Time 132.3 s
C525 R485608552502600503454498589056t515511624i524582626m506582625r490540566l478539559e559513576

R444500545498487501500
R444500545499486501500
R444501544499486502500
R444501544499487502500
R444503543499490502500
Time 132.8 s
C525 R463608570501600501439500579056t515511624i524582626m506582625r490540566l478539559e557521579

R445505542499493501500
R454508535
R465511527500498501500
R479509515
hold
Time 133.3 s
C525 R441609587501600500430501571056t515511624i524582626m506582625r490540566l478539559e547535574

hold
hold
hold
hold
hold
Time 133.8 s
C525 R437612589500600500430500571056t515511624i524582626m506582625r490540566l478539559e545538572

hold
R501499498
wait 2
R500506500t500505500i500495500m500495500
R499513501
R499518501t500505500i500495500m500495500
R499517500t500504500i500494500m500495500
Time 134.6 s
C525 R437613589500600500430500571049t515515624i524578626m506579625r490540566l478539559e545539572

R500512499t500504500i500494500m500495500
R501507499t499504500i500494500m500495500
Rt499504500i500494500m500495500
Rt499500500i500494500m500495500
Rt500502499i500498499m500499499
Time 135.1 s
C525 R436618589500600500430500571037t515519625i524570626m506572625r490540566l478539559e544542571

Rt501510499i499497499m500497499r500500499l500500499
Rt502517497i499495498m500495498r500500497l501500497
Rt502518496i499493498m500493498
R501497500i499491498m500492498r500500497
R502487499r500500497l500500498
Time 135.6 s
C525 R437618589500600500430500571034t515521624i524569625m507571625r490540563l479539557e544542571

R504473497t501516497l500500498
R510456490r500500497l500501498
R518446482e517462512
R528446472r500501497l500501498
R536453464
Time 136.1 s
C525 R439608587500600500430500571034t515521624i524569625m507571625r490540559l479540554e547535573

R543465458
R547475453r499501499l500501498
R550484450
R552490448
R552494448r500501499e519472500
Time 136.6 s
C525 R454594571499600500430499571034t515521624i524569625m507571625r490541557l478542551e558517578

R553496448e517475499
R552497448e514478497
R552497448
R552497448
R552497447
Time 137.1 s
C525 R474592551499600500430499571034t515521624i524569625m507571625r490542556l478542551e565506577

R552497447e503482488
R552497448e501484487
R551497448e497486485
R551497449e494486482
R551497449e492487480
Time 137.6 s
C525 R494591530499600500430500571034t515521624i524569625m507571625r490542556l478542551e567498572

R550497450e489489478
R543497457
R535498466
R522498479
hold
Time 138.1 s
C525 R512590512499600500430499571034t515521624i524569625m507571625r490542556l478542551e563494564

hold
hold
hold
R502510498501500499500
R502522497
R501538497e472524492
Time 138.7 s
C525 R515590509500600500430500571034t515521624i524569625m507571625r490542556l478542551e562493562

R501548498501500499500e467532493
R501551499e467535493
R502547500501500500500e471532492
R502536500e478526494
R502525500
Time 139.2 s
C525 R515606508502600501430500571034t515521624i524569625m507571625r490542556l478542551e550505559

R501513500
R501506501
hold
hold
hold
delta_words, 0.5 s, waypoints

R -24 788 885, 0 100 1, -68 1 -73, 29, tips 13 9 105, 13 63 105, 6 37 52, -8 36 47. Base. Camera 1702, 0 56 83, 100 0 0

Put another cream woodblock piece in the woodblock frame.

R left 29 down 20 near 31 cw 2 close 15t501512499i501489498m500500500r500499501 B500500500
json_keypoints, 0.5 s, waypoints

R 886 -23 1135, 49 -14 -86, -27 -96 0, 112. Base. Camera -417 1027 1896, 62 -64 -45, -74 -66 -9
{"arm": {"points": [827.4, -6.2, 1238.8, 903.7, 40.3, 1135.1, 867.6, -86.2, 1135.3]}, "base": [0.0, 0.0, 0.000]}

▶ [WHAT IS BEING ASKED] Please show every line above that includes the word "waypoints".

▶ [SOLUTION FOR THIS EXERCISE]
delta_words, 0.5 s, waypoints
json_keypoints, 0.5 s, waypoints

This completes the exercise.